The tulips are too red in the first place, they hurt me. Even through the gift paper I could hear them breathe Lightly, through their white swaddlings, like an awful baby. Their redness talks to my wound, it corresponds. They are subtle: they seem to float, though they weigh me down, Upsetting me with their sudden tongues and their color, A dozen red lead sinkers round my neck. Nobody watched me before, now I am watched. The tulips turn to me, and the window behind me Where once a day the light slowly widens and slowly thins, And I see myself, flat, ridiculous, a cut-paper shadow Between the eye of the sun and the eyes of the tulips, And I have no face, I have wanted to efface myself.
The vivid tulips eat my oxygen. It was a desire that began creeping up on me too as I passed from girlhood to womanhood and the world, which had once seemed so light and open, started imposing its constraints.
Suddenly, my body was a double-edged weapon; at night, I walked quickly, with my arms crossed over my chest. Suddenly, I entered a world that had been set up without my permission and seemed, sometimes, to whittle my ambitions down. Tulips put into words all the feelings I could not say—portraying the real life of one women, and in doing so, revealing a part of us all.

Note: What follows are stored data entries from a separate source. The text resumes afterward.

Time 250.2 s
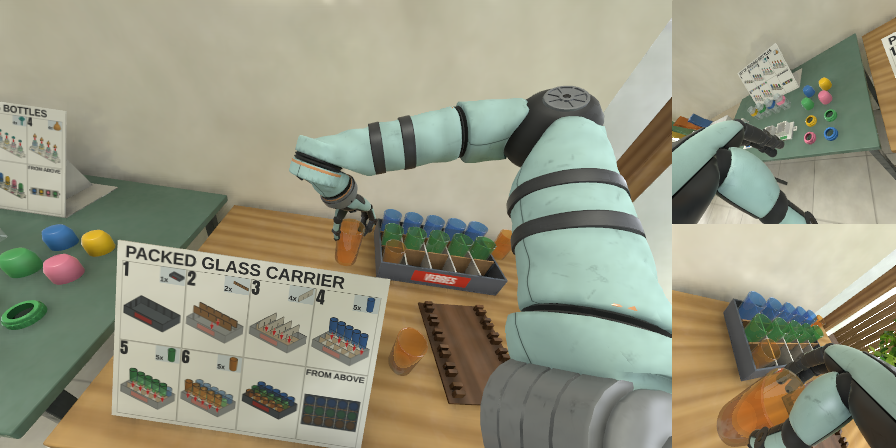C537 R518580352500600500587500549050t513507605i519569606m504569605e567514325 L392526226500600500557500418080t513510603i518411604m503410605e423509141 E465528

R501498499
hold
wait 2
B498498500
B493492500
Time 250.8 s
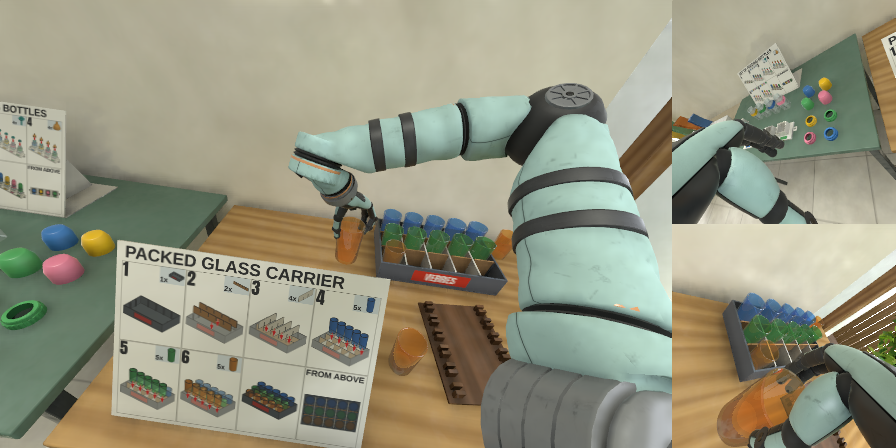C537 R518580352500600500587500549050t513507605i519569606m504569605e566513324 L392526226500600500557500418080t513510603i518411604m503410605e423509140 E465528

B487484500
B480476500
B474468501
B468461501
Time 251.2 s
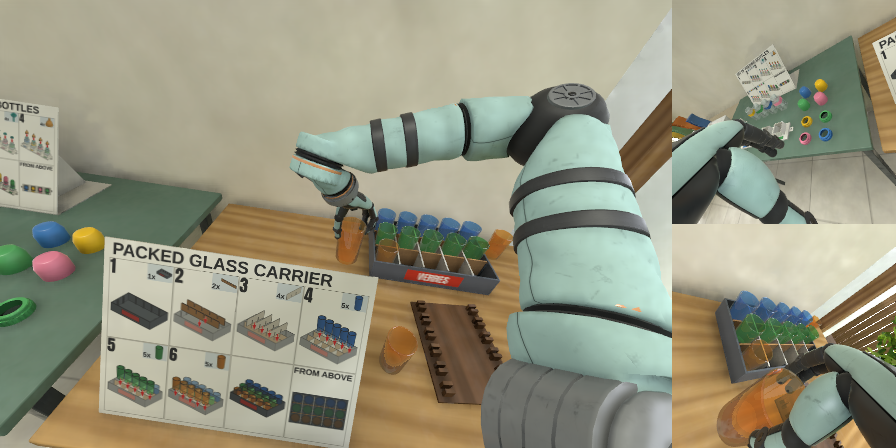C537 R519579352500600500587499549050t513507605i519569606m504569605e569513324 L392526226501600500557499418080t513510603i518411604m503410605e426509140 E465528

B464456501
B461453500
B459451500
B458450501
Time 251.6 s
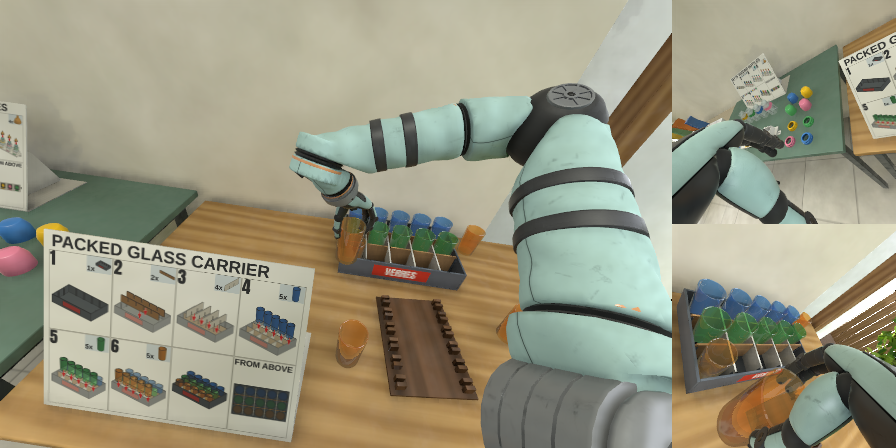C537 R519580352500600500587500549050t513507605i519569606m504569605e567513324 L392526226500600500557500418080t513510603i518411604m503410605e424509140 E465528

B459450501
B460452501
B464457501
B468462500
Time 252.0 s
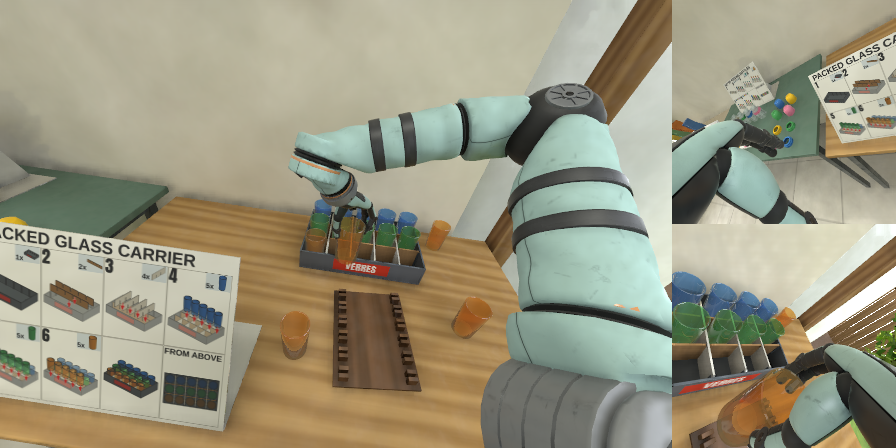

In the midst of composing Ariel, Plath sensed that she was creating something special. Bold Lover, never, never canst thou kiss, Though winning near the goal yet, do not grieve; She cannot fade, though thou hast not thy bliss, For ever wilt thou love, and she be fair! At sixteen, I was captivated by this image: two dazzled lovers clasped in each other's arms, the couple captured just star-sparkled moments before their fateful kiss.
So was Keats. One of my favourite forms of poetry is spoken word, and this poem in particular is amazing! The poem can be watched here:. Spoken word poetry is a form of poetry that is meant to be performed in front of an audience, but even without the performance, the vivid words themselves are still able to get across the purpose of the poem.
She uses the technique of a teaching and supportive tone like that of a mother as she talks about her personal experiences of her life. When you step out of the phone booth and try to fly and the very people you wanna save are the ones standing on your cape. And yes, on a scale from one to over-trusting I am pretty damn naive but I want her to know that this world is made out of sugar.